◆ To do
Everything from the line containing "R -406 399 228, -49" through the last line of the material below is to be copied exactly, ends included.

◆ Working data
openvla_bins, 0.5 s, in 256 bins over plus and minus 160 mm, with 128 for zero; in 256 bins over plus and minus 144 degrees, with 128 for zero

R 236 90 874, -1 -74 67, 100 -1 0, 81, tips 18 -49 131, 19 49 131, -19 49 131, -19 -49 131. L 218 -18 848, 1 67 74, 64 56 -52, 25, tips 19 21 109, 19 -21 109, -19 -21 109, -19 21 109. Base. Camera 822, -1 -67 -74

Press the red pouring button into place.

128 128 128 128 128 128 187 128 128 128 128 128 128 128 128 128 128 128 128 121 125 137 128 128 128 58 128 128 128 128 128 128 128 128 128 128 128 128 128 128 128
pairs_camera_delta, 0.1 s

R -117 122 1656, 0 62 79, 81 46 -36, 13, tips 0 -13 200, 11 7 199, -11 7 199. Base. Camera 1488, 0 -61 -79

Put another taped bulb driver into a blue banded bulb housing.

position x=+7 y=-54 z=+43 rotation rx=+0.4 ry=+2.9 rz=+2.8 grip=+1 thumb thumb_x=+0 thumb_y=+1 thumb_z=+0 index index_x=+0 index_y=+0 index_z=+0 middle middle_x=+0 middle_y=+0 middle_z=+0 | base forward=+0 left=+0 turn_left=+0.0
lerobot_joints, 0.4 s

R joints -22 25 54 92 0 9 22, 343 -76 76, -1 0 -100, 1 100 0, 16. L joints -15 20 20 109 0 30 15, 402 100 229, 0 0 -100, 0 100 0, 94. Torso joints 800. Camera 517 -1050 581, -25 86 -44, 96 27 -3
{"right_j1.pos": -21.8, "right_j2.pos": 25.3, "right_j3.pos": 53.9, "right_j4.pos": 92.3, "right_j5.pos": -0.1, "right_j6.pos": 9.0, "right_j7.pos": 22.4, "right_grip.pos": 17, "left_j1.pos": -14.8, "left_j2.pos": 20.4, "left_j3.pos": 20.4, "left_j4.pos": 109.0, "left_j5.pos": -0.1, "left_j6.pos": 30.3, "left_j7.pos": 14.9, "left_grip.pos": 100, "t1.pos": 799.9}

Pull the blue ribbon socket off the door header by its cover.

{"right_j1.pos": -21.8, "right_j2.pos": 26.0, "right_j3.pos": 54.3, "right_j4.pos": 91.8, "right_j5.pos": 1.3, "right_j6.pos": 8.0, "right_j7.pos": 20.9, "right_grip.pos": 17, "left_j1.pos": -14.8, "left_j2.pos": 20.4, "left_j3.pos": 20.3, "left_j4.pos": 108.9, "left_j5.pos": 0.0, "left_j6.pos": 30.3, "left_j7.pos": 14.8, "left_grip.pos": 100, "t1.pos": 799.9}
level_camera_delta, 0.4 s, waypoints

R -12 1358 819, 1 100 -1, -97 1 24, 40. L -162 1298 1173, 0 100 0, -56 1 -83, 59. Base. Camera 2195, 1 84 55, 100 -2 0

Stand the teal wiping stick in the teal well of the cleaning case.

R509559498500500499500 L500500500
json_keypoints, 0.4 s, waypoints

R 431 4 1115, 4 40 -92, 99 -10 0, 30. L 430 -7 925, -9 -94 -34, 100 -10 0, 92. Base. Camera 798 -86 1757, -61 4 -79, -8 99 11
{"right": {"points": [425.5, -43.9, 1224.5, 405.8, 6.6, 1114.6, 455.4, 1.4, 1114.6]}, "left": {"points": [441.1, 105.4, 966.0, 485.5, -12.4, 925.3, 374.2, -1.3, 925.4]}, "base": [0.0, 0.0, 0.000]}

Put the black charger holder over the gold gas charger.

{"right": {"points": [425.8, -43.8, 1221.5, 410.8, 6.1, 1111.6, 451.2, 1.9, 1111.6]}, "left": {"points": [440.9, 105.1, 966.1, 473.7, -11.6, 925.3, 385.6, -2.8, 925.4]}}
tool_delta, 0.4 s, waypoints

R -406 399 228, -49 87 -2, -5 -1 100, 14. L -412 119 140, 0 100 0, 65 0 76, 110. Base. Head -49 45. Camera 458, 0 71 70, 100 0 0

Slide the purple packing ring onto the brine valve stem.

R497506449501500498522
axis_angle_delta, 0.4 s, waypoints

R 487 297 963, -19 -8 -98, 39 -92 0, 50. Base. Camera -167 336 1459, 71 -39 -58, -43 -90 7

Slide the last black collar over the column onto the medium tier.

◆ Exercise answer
R -406 399 228, -49 87 -2, -5 -1 100, 14. L -412 119 140, 0 100 0, 65 0 76, 110. Base. Head -49 45. Camera 458, 0 71 70, 100 0 0

Slide the purple packing ring onto the brine valve stem.

R497506449501500498522
axis_angle_delta, 0.4 s, waypoints

R 487 297 963, -19 -8 -98, 39 -92 0, 50. Base. Camera -167 336 1459, 71 -39 -58, -43 -90 7

Slide the last black collar over the column onto the medium tier.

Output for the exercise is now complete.